Real entomologists use aspirin bottles

I was recently reminded of the tale, told by Charles Darwin in later life, about his fervent beetle-collecting youth. Peeling off the loose bark of a dead tree, probably somewhere in Cambridgeshire, he saw two rare beetles and picked them up, one in each hand. On spotting yet another he was momentarily at a loss, but then decided to pop one of those he held into his mouth for safe-keeping, in order to free up his hand to catch the third. Of course it ejected some foul liquid and in the inevitable coughing, spluttering and choking fit that followed he lost all three.

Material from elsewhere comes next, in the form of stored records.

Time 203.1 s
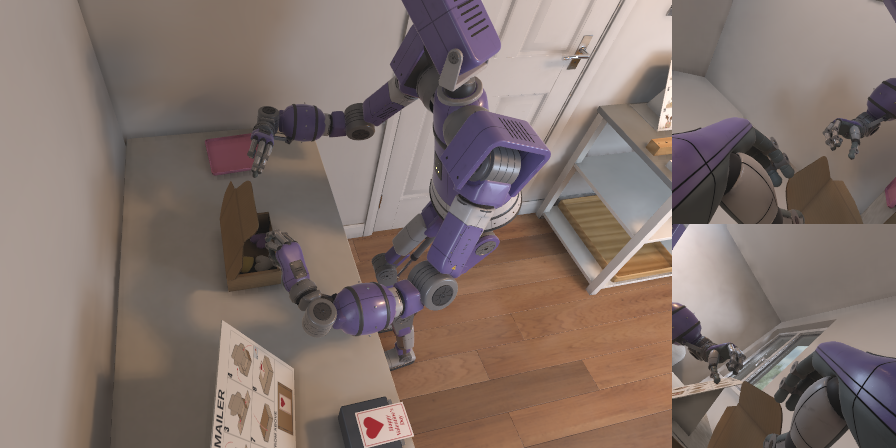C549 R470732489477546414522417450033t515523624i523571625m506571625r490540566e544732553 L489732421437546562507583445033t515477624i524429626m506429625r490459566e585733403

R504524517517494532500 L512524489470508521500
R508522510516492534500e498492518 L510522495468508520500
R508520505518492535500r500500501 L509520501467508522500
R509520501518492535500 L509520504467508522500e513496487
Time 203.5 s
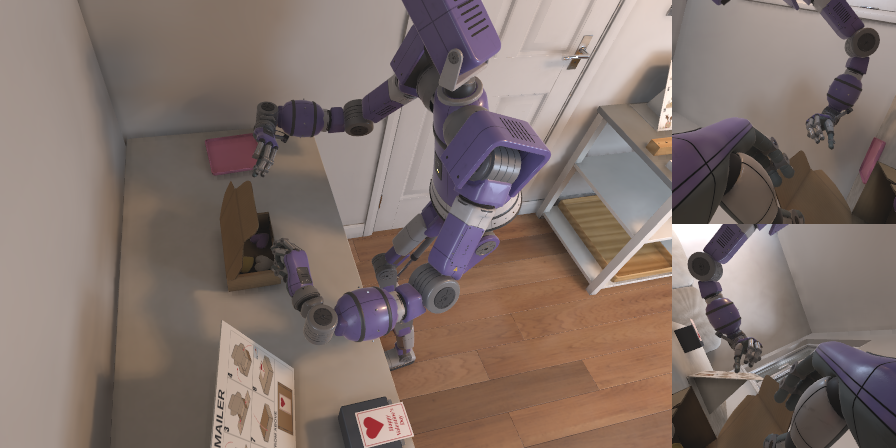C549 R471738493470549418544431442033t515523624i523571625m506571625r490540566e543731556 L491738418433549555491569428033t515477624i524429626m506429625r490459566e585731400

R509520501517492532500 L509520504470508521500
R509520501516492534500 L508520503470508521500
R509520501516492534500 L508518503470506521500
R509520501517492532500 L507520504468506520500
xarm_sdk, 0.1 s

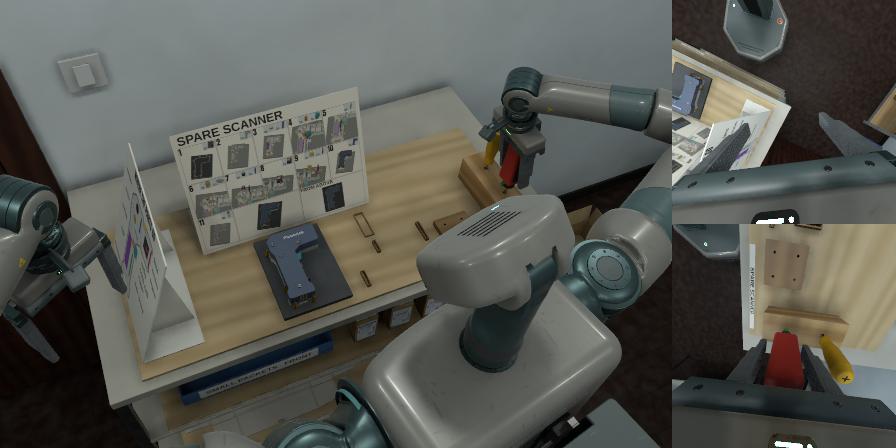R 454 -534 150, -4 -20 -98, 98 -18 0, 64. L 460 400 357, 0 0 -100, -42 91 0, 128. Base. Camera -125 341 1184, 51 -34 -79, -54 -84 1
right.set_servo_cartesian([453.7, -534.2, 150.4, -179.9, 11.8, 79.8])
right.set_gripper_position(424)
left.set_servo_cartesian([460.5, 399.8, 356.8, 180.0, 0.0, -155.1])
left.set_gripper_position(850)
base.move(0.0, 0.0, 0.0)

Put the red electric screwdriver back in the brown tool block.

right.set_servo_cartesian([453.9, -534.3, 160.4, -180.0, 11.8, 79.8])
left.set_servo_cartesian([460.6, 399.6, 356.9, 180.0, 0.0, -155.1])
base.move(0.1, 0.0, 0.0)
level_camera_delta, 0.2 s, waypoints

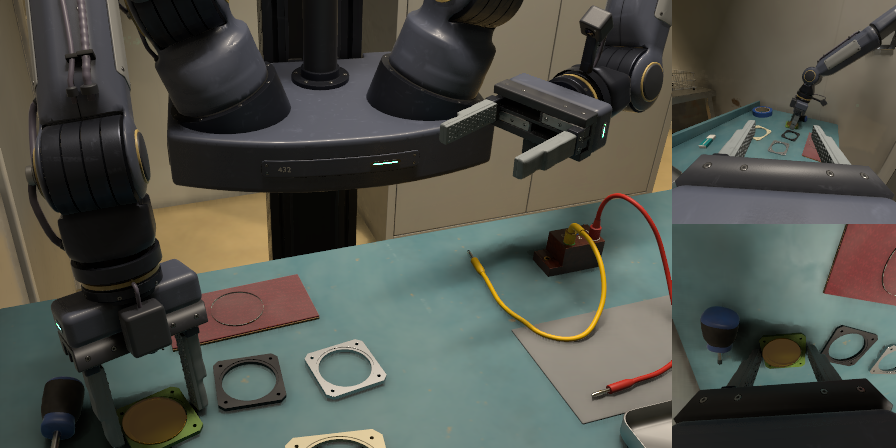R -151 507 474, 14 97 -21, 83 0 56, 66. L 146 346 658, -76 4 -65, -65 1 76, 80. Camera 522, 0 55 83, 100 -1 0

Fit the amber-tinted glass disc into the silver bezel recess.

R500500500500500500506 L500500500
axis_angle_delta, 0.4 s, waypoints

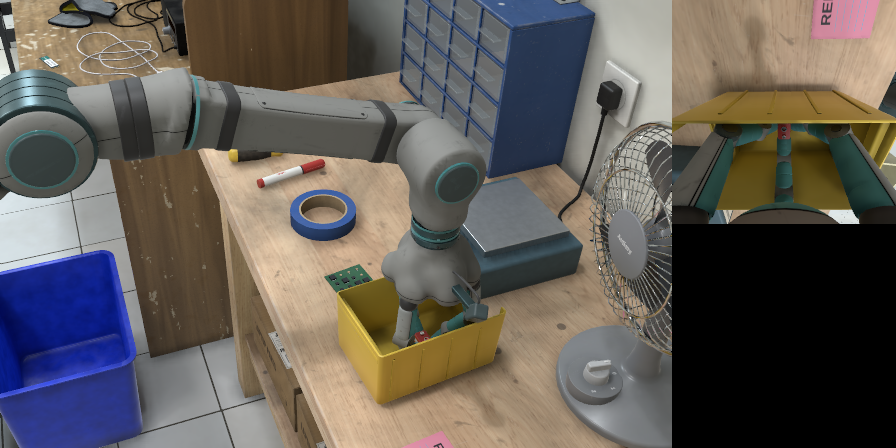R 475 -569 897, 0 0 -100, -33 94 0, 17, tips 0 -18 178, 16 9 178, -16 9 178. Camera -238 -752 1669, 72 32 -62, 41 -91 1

Personally, I think Mr Darwin was being a bit sloppy. No real entomologist ever leaves home without at least some potential collecting containers about his or her person. A couple of glass tubes in a top pocket are the usual answer, but at a push, almost anything can be brought to use — empty humus pots, take-away containers, matchboxes, plastic milk bottles, urine sample kits. I once had to remove the ink cartridge from my fountain pen to drop in a small picture-wing fly — worked a treat.

So when, sitting in the Red Lion Pub in London’s Mayfair, some time back in the 1980s, it was no surprise when the person next to me took out a brown aspirin bottle from his pocket and offered me some of the contents. The American tourists sitting nearby were agog, and nudged each other surreptitiously until I explained that this was the perfectly normal behaviour of anyone who had just left a meeting of the British Entomological and Natural History Society. After leaving the lecture hall of the Alpine Club, in South Audley Street, where the meetings took place, a hard core would descend on the snug bar at the Red Lion in Waverton Street (it’s now boarded up, presumably about to be redeveloped). Here we would cogitate on the proceedings of the meeting, and continue earnest discussions about the correct way to find obscure leaf-mining moths, or ruminate on the last time anyone had seen a Clifden Nonpareil.

They must have closed it down because of the strange behaviour of some of the clientele.

Unscrewing the pill bottle, he gingerly tipped out a couple of beetles into the palm of my hand — Melasis buprestoides, a strange and handsome creature, I think I had only ever seen it once or twice before. Working for the National Trust biodiversity team, Andy Foster had plenty of opportunity to find such bark beetles, especially those, like Melasis, which are particularly at home in ancient woodland remnants. Would I like a specimen or two? Actually, they are much larger than the diminutive one I remembered finding in Sussex. Might be the other sex. Yes, I’ll take a couple for my reference collection. Now let’s see what I’ve got to put them in. A small glass tube tucked into the side pocket of my brief case. Perfect. If only Mr Darwin had been so prepared.

One response to “Real entomologists use aspirin bottles

  1. My dear Mr. Jones,
    While puttering about in a late-stage-of-decay deer corpse last week, I came upon a VAST number of Nitidulidae beetles, which I coveted for my collection, and for the fact that they have not been collected in my Missouri (USA) region since the 1940s. Having no containers, and not wishing to put ANY of the carrion-eaters into ANY of my orifices, I utilized a hearing-aid battery container, found in the bowels of my Jeep. “Mother of Invention” and all that.